In step 906, the processor 303 may determine whether the voltage values across the illumination device during the period before the zero crossing point in the at least one alternating current period are in the second interval. In some embodiments, the second interval may include one or more voltage values greater than the first threshold. The second interval may be used to characterize a voltage range of the silicon controlled in the dimming circuit in a conducting state. If the processor 303 determines that the voltage values across the illumination device are in the second interval during the period before the zero crossing point, the process 900 may proceed to step 910 to determine that the illumination device is a non-dimmable illumination device. In some embodiments, the non-dimmable illumination device may include a CFL lamp. If the processor 303 determines that the voltage values across the illumination device during the period before the zero crossing point are not in the second interval, the process 900 may end.

FIG. 10 is a flowchart illustrating an exemplary method 1000 for determining a type of an illumination device according to the present disclosure. In some embodiments, the illumination control system 101 may include a silicon controlled dimming circuit using phase control. The method 1000 may be a flowchart for determining the type of the illumination device implemented by the illumination control system 101. In some embodiments, the method 1000 may be performed by a processor, such as a processor 303 in FIG. 3.

In step 1002, the zero crossing point of the dimming circuit in at least one alternating current period is detected. The detection of the zero crossing point may be completed by a zero crossing point detection circuit. In some embodiments, the zero crossing detection circuit may include a hardware zero crossing comparator, a micro-processor, an optical coupler, etc. In some embodiments, the zero crossing detection circuit may be integrated into a dimming circuit (e.g., the dimming circuit 301 in FIG. 3) to implement its function.

In step 1004, the processor 303 may determine whether current values of illumination device during a period before the zero crossing point in the at least one alternating current period are within a third interval.
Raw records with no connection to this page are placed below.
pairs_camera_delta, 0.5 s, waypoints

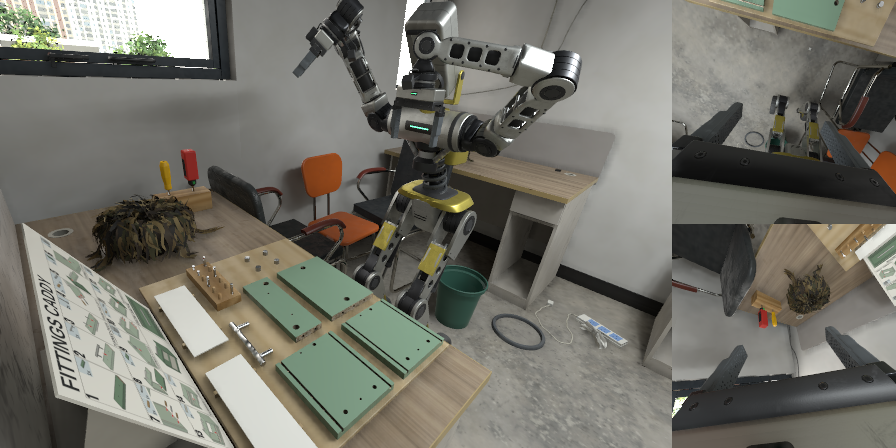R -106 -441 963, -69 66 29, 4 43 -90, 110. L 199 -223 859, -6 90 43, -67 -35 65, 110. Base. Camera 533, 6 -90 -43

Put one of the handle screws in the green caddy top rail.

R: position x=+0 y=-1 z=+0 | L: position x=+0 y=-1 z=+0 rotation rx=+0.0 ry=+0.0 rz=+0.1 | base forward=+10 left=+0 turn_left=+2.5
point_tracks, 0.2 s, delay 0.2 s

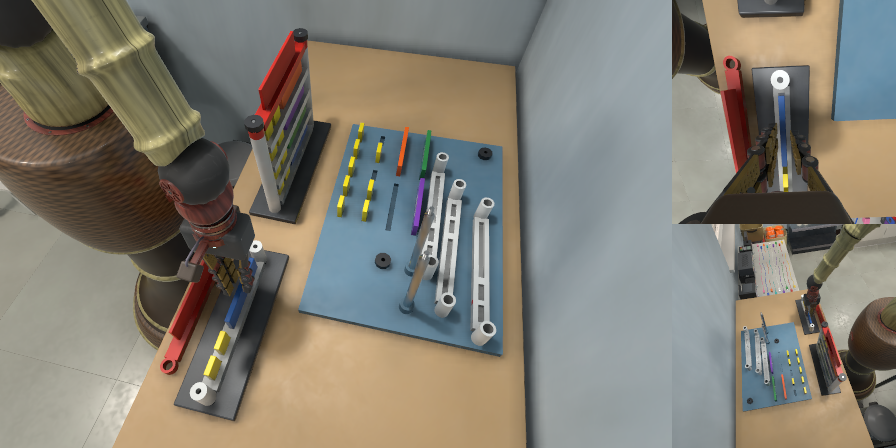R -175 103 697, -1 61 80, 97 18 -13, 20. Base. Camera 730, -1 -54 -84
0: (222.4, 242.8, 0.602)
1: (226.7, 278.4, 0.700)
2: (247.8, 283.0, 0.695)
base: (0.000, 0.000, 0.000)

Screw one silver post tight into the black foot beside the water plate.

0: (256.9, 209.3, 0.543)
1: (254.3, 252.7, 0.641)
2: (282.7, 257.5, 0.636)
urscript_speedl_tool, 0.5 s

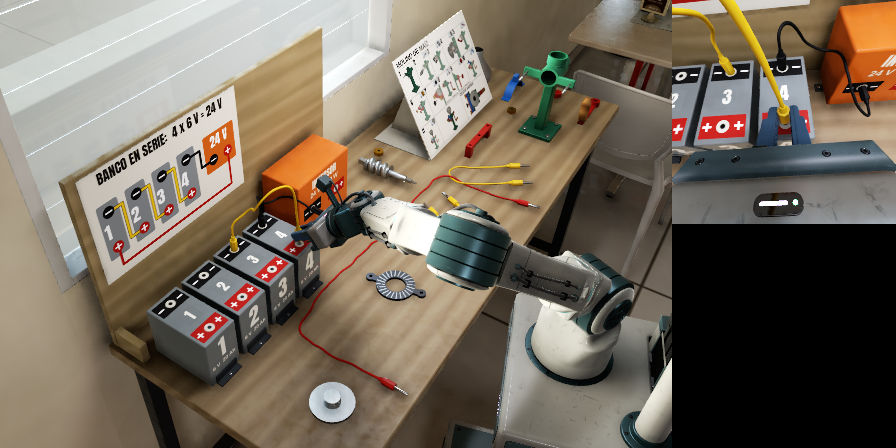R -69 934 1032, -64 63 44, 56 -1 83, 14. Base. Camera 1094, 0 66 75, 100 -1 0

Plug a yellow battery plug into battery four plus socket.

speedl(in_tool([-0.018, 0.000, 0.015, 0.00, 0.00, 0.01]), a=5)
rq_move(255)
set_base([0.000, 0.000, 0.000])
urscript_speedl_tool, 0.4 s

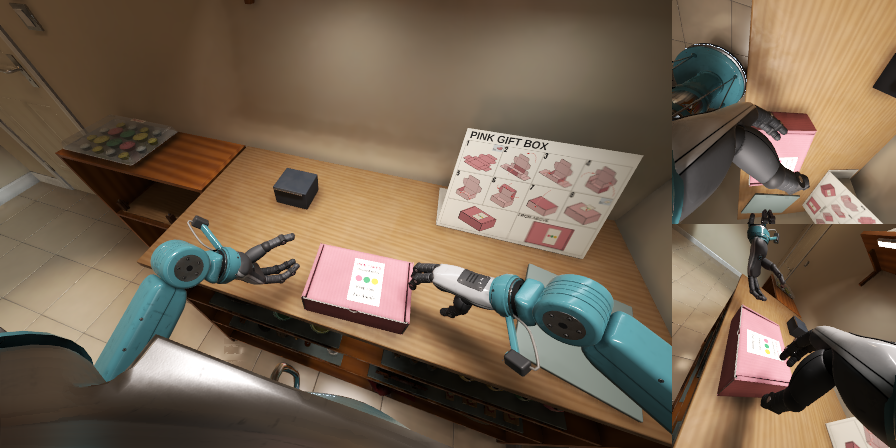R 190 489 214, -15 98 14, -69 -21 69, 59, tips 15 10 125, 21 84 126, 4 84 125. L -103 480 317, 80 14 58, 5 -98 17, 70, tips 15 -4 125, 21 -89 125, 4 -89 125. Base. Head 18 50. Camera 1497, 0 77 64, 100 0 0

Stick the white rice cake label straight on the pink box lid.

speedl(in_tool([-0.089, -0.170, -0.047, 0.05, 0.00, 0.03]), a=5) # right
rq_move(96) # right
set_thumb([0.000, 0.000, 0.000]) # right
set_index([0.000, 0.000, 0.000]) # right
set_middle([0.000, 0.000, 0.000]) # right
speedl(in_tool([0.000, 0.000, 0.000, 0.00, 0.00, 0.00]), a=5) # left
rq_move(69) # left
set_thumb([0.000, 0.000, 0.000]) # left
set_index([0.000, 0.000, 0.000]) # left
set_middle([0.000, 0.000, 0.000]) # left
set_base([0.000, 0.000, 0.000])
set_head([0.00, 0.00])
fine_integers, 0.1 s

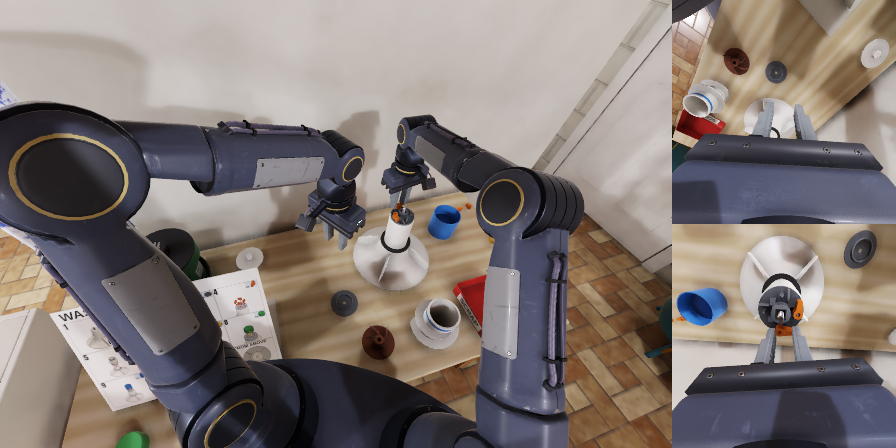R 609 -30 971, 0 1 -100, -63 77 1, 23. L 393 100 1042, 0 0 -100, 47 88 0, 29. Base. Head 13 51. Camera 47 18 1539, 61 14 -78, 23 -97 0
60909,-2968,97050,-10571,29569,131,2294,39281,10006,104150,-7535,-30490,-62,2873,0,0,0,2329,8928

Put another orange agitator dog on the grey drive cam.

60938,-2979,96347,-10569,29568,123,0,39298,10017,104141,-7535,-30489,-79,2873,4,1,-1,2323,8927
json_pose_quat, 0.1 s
In some embodiments, the third interval may be an interval between zero and a second threshold, wherein the second threshold is a maximum value of a current burr in the dimming circuit. The third interval may or may not include endpoint values. The third interval may be used to characterize a current range of the silicon controlled in the dimming circuit in a non-conducting state. In some embodiments, the second threshold may be determined based on silicon controlled models or the other components of the circuit in the dimming circuit. Different silicon controlled models and/or different component parameters may correspond to the same or different second thresholds. If the processor 303 determines that the current values of the illumination device during the period before the zero crossing point is not in the third interval, the process 1000 may proceed to step 1006 to determine whether the current values of the illumination device during the period before the zero crossing point are within a fourth interval. If the processor 303 determines that the current values of the illumination device during the period before the zero crossing point are within the fourth interval, the process 1000 may proceed to step 1008 to determine that illumination device is a dimmable illumination device. In some embodiments, the dimmable illumination device may include a LED lamp, and an incandescent lamp.
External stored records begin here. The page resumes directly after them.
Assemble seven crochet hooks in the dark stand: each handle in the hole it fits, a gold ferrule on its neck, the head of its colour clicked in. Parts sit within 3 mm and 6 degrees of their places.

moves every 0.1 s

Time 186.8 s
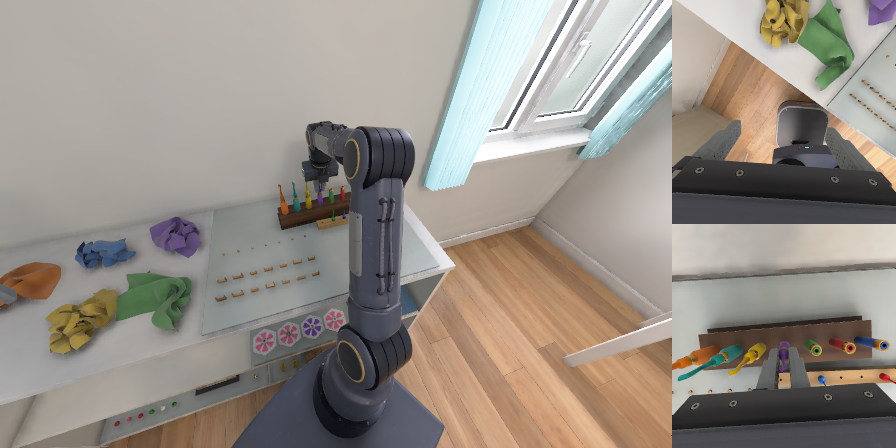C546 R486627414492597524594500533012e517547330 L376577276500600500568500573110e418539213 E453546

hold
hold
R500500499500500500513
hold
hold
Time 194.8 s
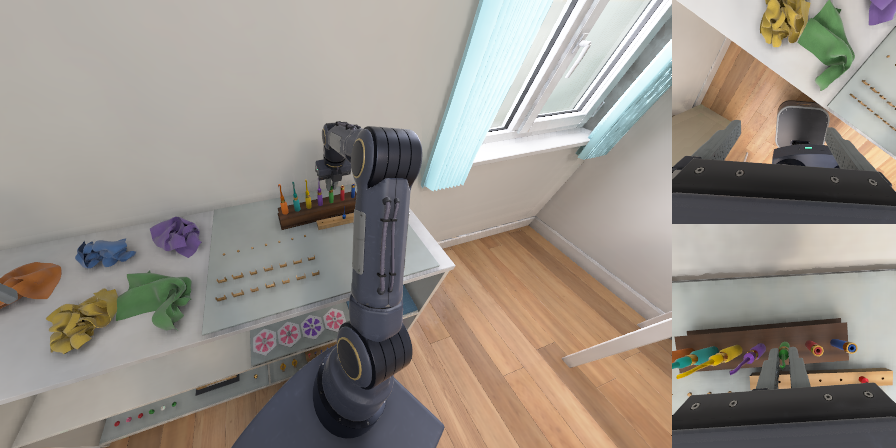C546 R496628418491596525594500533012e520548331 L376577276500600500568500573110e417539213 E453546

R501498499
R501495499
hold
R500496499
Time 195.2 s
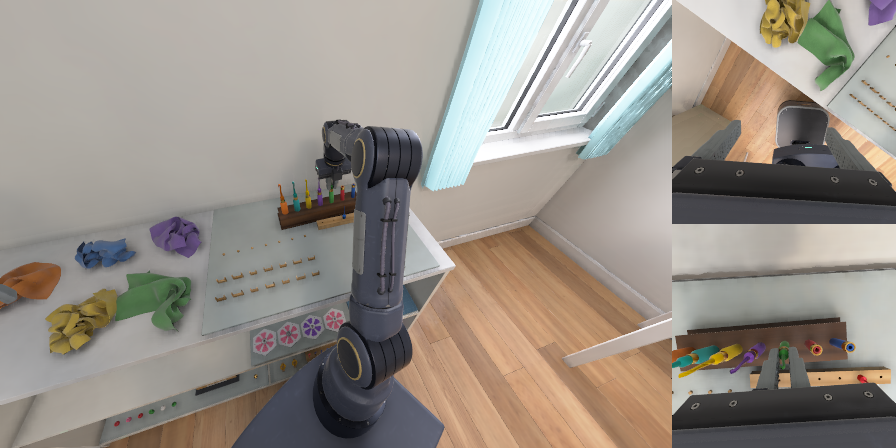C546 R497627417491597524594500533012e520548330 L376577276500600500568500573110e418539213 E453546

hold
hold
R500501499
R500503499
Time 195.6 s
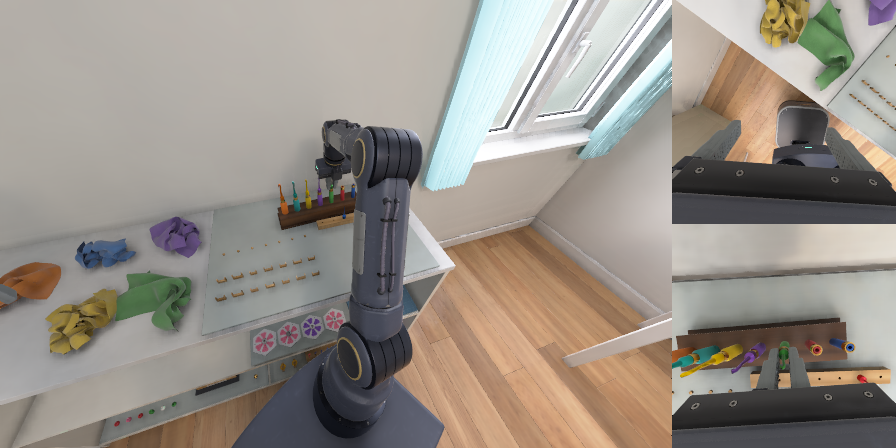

In step 1006, the processor 303 may determine whether the current values of the illumination device are within the fourth interval during the period before the zero crossing point in the at least one alternating current period. In some embodiments, the fourth interval may include one or more current values greater than the second threshold. The fourth interval may be used to characterize a current values range of the silicon controlled in the dimming circuit in the conducting state. The fourth interval may or may not include endpoint values. If the processor 303 determines that the current values of the illumination device are in the fourth interval during the period before the zero crossing point, the process 1000 may proceed to step 1010 to determine that the illumination device is a non-dimmable illumination device. In some embodiments, the non-dimmable illumination device may include a CFL lamp. If the processor 303 determines that the current values of the illumination device during the period before the zero crossing point is not in the fourth interval, the process 1000 may end.

FIG. 11 is a schematic diagram illustrating an exemplary current waveform of an illumination device according to some embodiments of the present disclosure. In some embodiments, the illumination control system 101 may adopt a silicon controlled dimming circuit using phase control. When some non-dimmable illumination devices are connected to the dimming circuit, the lights may flash, and the reason for the flashing is the phenomenon of losing current pulses. When this phenomenon occurs, the current waveform in the circuit may be the waveform 1100 shown in FIG. 11. In several alternating current periods, the normal current value distribution is shown as 1120 or 1130, and the current values have sharp peaks. However, the current values of 1110 are in a relatively small range. A small current value may be due to losing current pulses. Because it is difficult to drive the illumination device with a small current value, the illumination device is temporarily unable to emit light and then flashing occurs. In some embodiments, the type of the illumination device may be determined based on this feature.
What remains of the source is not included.